Monday, February 27, 2023

Who We Are and How We Got Here: Ancient DNA and the new science of the human past by David Reich

Who We Are and How We Got Here: Ancient DNA and the new science of the human pastWho We Are and How We Got Here: Ancient DNA and the new science of the human past by David Reich
My rating: 4 of 5 stars

Fascinating and revelatory, its rather technical initially, even for a medico like me. Archaeological findings lead to conjecture and extrapolation about historical facts about human evolution and migration but genomic analysis provides a definitive pre-history of mankind.
Here is the arrival of crops to the Indian sub-continent where the existing humans were hunter-foragers
The Indian subcontinent is one of the breadbaskets of the world – today it feeds a quarter of the world’s population… The Near Eastern winter rainfall crops, wheat and barley, reached the Idus Valley sometime after nine thousand years ago… Around five thousand years ago local farmers succeeded in breeding crops to adapt to monsoon summer rainfall patterns, and the crops spread into peninsular India.
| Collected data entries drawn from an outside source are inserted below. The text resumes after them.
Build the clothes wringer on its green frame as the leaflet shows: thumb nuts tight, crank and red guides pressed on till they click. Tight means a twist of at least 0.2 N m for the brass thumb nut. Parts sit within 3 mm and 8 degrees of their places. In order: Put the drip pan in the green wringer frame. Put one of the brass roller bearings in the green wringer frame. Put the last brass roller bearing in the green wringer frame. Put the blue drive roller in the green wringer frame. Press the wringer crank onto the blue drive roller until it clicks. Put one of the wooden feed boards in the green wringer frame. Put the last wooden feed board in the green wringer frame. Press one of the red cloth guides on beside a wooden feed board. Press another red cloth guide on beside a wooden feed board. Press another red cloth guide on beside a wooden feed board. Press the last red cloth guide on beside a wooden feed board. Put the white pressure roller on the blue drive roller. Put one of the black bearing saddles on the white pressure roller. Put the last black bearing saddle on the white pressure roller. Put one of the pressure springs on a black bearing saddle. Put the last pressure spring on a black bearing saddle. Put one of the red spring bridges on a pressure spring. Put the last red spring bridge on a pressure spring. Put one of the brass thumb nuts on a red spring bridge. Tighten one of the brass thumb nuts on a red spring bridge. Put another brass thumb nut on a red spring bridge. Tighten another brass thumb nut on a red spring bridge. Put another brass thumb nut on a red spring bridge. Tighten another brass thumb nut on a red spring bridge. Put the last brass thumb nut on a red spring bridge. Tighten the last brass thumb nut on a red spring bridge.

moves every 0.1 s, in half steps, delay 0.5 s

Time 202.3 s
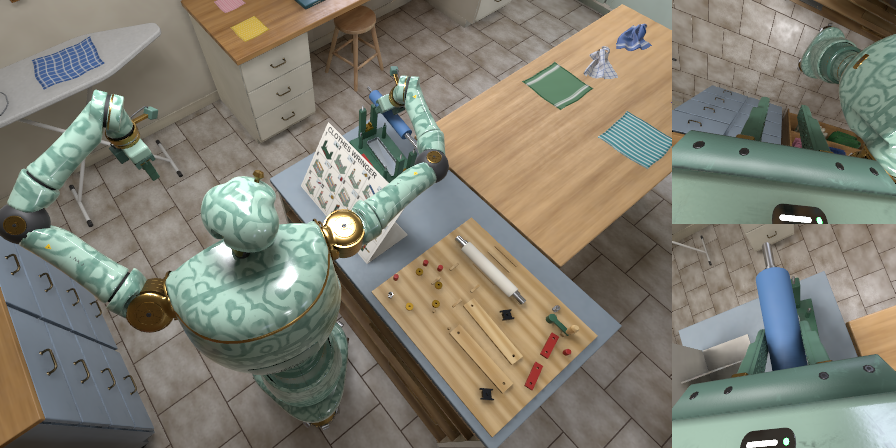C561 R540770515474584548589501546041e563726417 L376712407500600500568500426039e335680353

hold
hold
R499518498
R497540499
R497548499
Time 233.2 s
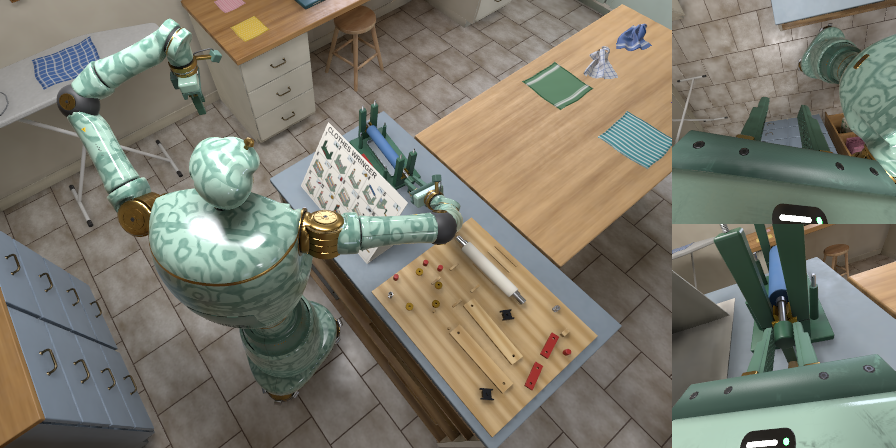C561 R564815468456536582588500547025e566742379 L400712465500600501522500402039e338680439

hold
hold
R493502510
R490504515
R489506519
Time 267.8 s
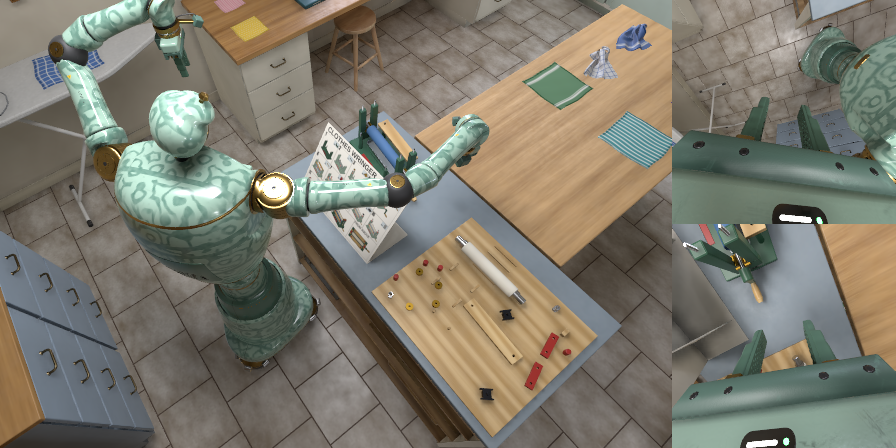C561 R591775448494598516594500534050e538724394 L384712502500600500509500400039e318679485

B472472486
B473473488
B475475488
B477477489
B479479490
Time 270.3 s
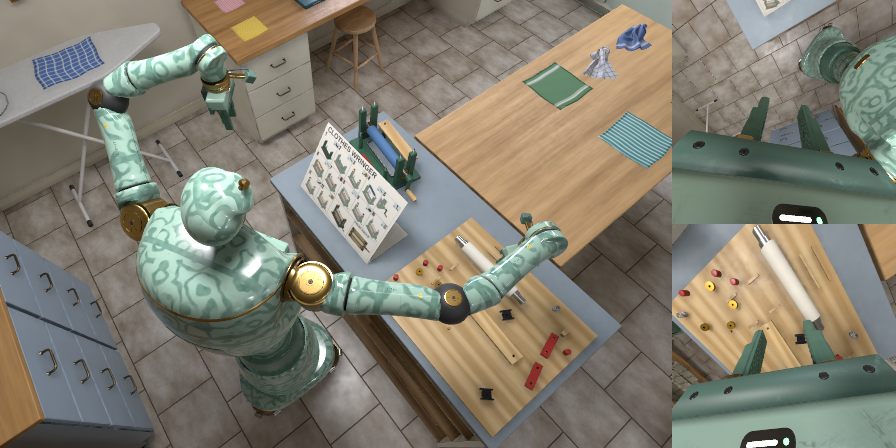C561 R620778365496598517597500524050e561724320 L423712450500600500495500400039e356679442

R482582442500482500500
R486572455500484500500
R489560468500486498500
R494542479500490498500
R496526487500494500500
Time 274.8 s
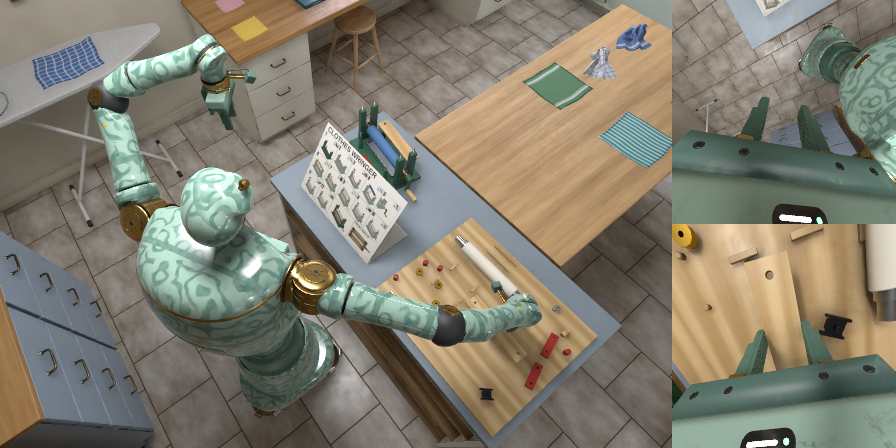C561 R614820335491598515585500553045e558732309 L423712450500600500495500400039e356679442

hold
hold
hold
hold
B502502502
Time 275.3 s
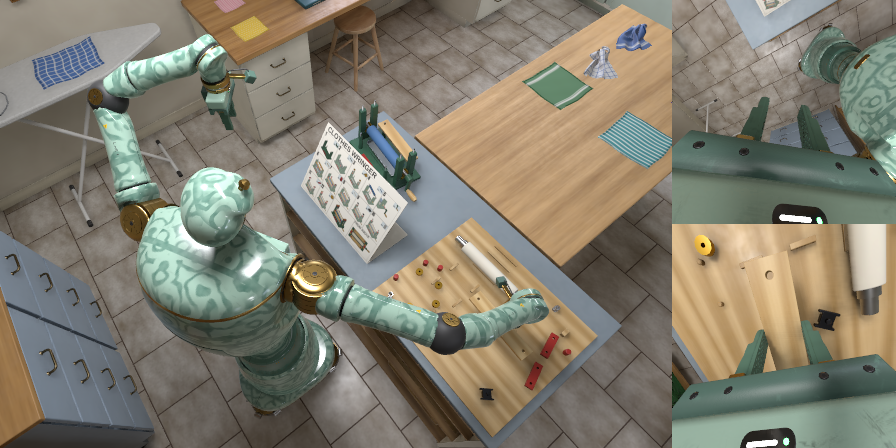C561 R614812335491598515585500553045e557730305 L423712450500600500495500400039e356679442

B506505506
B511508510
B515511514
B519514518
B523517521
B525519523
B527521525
The Chinese summer rainfall crops of rice and millet also reached peninsular India around five thousand years ago. Indian may have been the first place where Near Eastern and the Chinese crop systems collided.
An overview of the caste system in India
How the varna and jati relate to each other is a much-debated mystery… Thousands of years ago, Indian peoples in effectively endogamous tribal groups that did not mix, much like the tribal groups in other parts of the world today. Political elites then ensconced themselves at the top of the social system (as priests, kings and merchants), creating a stratified system in which the tribal groups were incorporated into society as Shudras and Dalits. The tribal organization was thus fused with the system of social stratification to form early jati, and eventually the early jati, and eventually the jati structure percolated up to the higher rans of the society, so that today there are many jati of higher as well as of lower castes. These ancient tribal groups have preserved their distinctiveness through the caste system and endogamy rules.
India may now be the most populous nation but
The Han Chinese are truly a large population, They have been mixing freely for thousands of years. In contrast, there are few if any Indian groups that are demographically very large … India is composed of a large number of small populations.
Laying to rest the controversy of Arya Invasion/migration
The Ancient North Indians (ANI) were a mixture of about 50% steppe ancestry related distantly to the Yamnaya, and 50% Iranian farmer-related ancestry from groups the steppe people encountered as they expanded south. The Ancient South Indians (ASI) were also mixed, a fusion of a population descended from earlier farmers expanding out of Iran (around 25% of their ancestry), and previously established local hunter-gatherers of South Asia (around 75% of their ancestry.
Other nationalist narratives
The Nazi ideology of a “pure” Indo-European-spealing Aryan race with deep roots in Germany, traceable through artifacts of the Corded Ware culture, has been shattered by the finding that the people who used these artifacts came from a mass migration from the Russian steppe, a place that German nationalists would have despised as a source. The Hindutva ideology that there was no major contribution to Indian culture from migrants from outside South Asia is undermined by the fat that approximately half of the ancestry of Indians today is derived from multiple waves of mass migration from Iran and Eurasian steppe within the last five thousand years. Similarly, the idea that the Tutsis in Rwanda and Burundi have ancestry from West Eurasian farmers that Hutus do not – an idea that has been incorporated into arguments for genocide – is nonsense. We now know that nearly every group living today is the product of repeated population mixtures that have occurred over thousand and tens or thousands of years. Mixing is in human nature, and one population is – or could be – pure.
But
An outstanding mystery is the ancestry of the peoples of the Indus Valley Civilization, who were spread across the Indus Valley and parts of northern India between forty-five hundred to thirty-eight hundred years ago, and were at the crossroads of all these great ancient movements of people.
The book ends with ethical issues of gene mapping and the future of genomic studies and its fallout – the deeper study of human biology and evolution
A central question in human evolutionary biology is whether human evolution typically proceeds by large mutation frequencies at relatively small numbers of positions in the genome, as in the case of pigmentation, or by small changes in frequencies at a very large number of mutations, as in the case of height
The microbial diseases to which ancient humans succumbed
Ancient pathogen studies have also revealed the history and origin of ancient leprosy, tuberculosis, and, in plants, the Irish potato famine. Ancient DNA studies are now regularly obtaining material from the microbes that inhabit us , including from dental plaque and faeces, providing information about the food our ancestors ate.
A book to be read in small instalments and savoured later.